Notes on Oliver Twist

I recall a critic calling David Lean's versions of this and Great Expectations "model adaptations." Can't comment immediately on the latter, but on the former, I'd say both yes and no.

Let's start with no. The plot of the movie does considerable violence to the plot of the book. The book, which involves a considerable amount of willful suspensiuon of disbelief, involves at least three extraordinary coincidences. The first is that a poor orphan named Oliver Twist, having arrived in London penniless, falls in with a gang of thieves led by the evil Fagin, who is in cahoots with Monks, who just happens to be the an evil older brother that Oliver didn't know he had. The second is that he will be accused of robbing an elderly old gentleman. Mr. Brownlow, who just happens to be the best friend of Oliver's long-gone father. The other coincidence is that Oliver, under the coercion of the thug Bill Sykes, will be involved in the robbery of a home -- which just happens, of all the homes in London, to be the one containing Rose, the lost lost sister he didn't know he had.

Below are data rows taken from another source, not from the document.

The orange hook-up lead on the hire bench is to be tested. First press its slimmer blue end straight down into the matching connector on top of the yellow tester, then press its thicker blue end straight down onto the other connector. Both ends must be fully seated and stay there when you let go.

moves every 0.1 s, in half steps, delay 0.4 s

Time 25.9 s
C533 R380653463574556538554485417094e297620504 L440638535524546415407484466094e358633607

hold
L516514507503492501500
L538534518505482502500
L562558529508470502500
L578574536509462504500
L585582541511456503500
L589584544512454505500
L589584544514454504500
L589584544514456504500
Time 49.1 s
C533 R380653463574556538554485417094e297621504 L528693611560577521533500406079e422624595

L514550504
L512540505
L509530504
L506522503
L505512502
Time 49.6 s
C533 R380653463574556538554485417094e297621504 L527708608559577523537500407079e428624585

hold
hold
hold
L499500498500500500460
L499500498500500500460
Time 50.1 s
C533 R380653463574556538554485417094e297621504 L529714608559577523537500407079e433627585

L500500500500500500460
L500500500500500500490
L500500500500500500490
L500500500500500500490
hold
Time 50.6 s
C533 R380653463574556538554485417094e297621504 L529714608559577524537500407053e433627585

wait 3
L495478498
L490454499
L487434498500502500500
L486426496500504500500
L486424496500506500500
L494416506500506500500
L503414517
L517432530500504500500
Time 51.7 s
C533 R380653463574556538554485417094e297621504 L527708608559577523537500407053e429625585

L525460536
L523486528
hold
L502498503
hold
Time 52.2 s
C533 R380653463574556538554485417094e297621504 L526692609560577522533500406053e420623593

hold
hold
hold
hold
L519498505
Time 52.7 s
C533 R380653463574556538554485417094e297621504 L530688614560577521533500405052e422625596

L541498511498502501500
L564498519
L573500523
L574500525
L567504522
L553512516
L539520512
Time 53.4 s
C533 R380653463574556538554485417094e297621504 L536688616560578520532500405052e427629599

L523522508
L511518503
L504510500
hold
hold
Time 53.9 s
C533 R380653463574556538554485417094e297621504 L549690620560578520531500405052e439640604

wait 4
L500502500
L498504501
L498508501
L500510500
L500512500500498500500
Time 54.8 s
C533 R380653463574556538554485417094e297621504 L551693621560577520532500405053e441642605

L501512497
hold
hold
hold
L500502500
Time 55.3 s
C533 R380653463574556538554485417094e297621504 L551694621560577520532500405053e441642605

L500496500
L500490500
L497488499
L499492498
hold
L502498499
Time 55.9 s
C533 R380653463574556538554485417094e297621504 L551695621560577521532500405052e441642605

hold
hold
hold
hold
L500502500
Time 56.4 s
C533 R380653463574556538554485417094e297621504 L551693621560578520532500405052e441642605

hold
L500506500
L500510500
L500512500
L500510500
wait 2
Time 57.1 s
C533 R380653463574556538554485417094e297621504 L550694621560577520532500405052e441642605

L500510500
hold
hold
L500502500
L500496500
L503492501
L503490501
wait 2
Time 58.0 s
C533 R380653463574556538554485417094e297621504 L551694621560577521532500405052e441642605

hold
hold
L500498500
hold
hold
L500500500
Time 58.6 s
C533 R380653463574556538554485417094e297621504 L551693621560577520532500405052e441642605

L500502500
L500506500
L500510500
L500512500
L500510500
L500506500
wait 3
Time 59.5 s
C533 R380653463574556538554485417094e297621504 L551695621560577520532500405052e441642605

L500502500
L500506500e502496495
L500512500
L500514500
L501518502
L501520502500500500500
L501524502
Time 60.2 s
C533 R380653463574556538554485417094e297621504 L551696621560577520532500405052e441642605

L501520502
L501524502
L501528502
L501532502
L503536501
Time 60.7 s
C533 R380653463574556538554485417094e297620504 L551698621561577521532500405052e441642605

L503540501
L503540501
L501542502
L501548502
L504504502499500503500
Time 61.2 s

Brownlow and Rose and their company, to make a long story short, work to save Oliver and restore to him the inheritance that Monks tried to steal.

Granted, it's a lot to pack into two hours, so Lean streamlines: he takes scenes completely out of sequence, shuffles them about at will, assigns different characters to different actions. The Lean version scraps the whole sister subplot, and makes Brownlow Oliver's long-lost grandfather. In the book, a fellow named Noah Claypole follows Bill's duplicitous galpal Nancy on her way to a secret meeting on the bridge with Rose and Brownlow; in the movie, there is no Rose, and it is Fagin's head thief, the Artful Dodger, who follows Nancy to meeting Brownlow. In the book, Bill Sykes, after murdering Nancy, is hounded by a crowd, crawls on a roof, and accidentally hangs himself; in the movie, he drags Oliver with him on to the roof, and Oliver is barely saved.

Now to the yes side. Despite all of the above, the film is absolutely stunningly brilliant: the brilliant black and white photography, the variety of camera angles, composition, art direction are all first-class, and Lean manages to keep the film at a very snappy pace without sacrificing the poetry of its images. It is faithful to the Dickens' spirit if not his story; Lean even appears to have used the Cruikshank illustrations of the book as storyboards. A heavily made-up Alec Guinness has a roaring good time playing Fagin; Robert Newton (later famous as Long John Silver) could not be bettered as Sykes, Francis L. Sullivan makes the perfect Mr. Bumble, and it was interesting to see Peter Bull, (Alexei from Dr. Stranglove) in a small bit as a pub-owner. A young Anthony Newley, several decades before Stop the World, I Want to Get Off! is a fine young Dodger.

The lead is played by John Howard Davies, who went on to become a British TV director (most notably for "Flying Circus" and "Fawlty Towers.") Lean doesn't flesh out the role much more than Dickens did; he's one of the author's insufferably sweet little orphans. Davies is passably charming.

Kay Walsh is a bit too pretty to make a good Nancy, but that's my only quibble.

The book is not, by a long stretch, first-class Dickens, but the movie is first-class Lean.